For today, a writing post.
I’ll show you a trick to help you with indirect characterization. Well, actually, I will tell you why you shouldn’t do that — or not as much as is common nowadays.
If you have spent some time looking up writing guides and the like, you might have come across something called the STEAL method. I don’t know original the source of the ‘method’, I guess people take the acronym very seriously, but it’s relatively popular. Basically, it’s a mnemonic to help you remember some ways to, indirectly, shape a character according to its Speech, Thoughts, Effects (on others,) Actions, and Looks.

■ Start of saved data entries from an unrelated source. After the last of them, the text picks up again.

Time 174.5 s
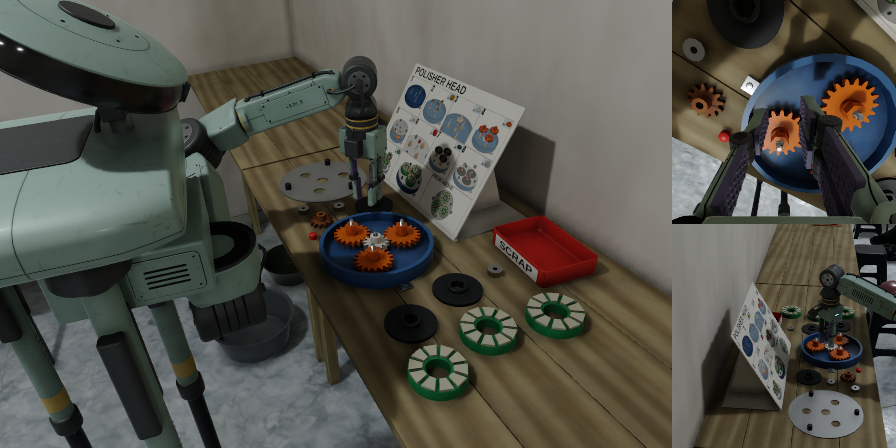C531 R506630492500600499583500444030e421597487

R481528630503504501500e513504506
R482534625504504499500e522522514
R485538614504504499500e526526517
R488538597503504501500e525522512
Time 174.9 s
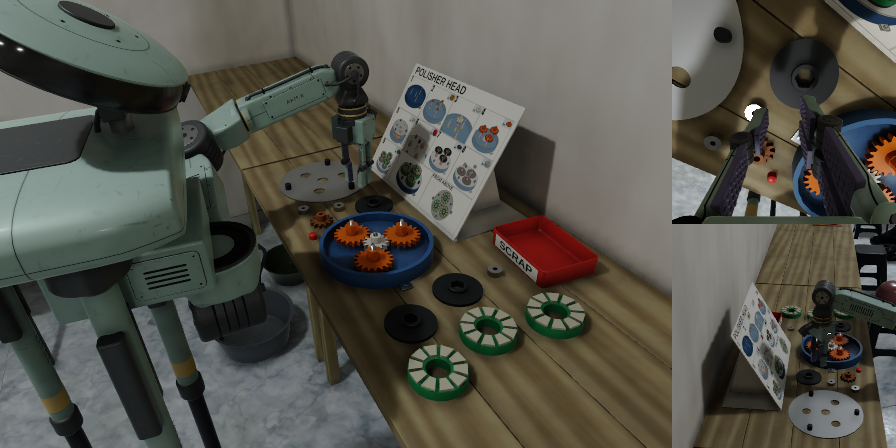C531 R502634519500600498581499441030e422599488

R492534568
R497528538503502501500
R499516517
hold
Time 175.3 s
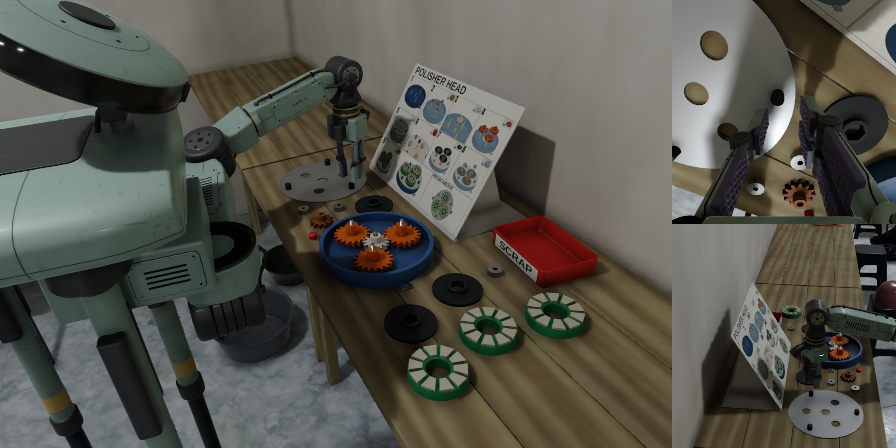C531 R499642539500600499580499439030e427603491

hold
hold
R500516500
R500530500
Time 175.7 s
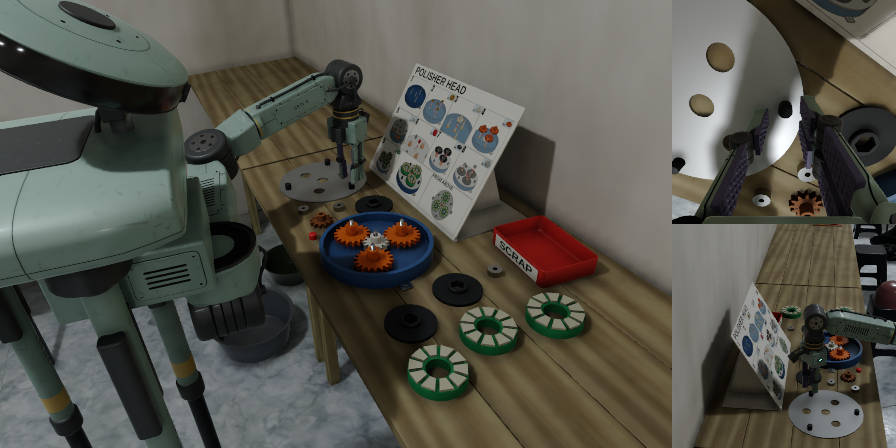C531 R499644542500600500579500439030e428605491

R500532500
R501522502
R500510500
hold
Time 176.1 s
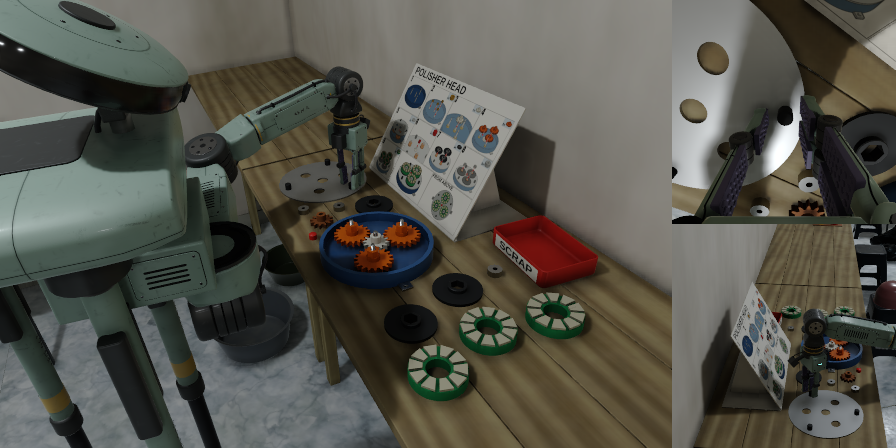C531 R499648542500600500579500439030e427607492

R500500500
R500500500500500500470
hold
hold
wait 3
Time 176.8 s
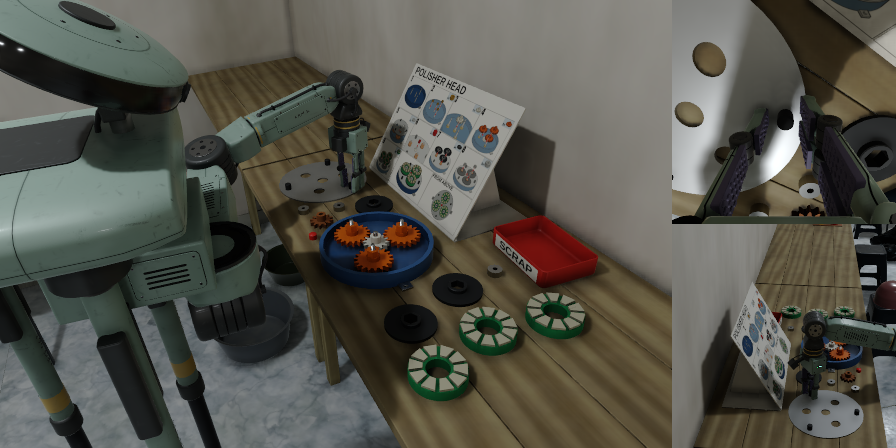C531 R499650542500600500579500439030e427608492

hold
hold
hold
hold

It’s not a bad method, but keep in mind that it’s indirect characterization, which is a bit overrated anyway. In fact, indirectness is a common trait in contemporary fiction, and I’d say it’s even a fad, and a harmful one. From the obsession of showing over telling, or deep POV/narrator vs. a freer one, it seems people are terrified of just stating things directly and using their authorial/narrative voice and superpowers. This is direct characterization, and pretty much all telling over showing, with a mostly omniscient narrator who knows things nobody else does:
“Mr. Pricklebotton was a cantankerous old man, bitter of the new world he didn’t understand and longing for a past he misremembered. His only living object of affection was a stray dog he sometimes fed, but not very well. And in the non-living category, he loved all the garbage he had accumulated during his long life, a habit that had gone from amusing pastime to fire and health hazard as he grow older, the trash piled up, and he began to straddle the line between eccentricity and senility.”
Continue reading “November 5 post: STELLAR characterization”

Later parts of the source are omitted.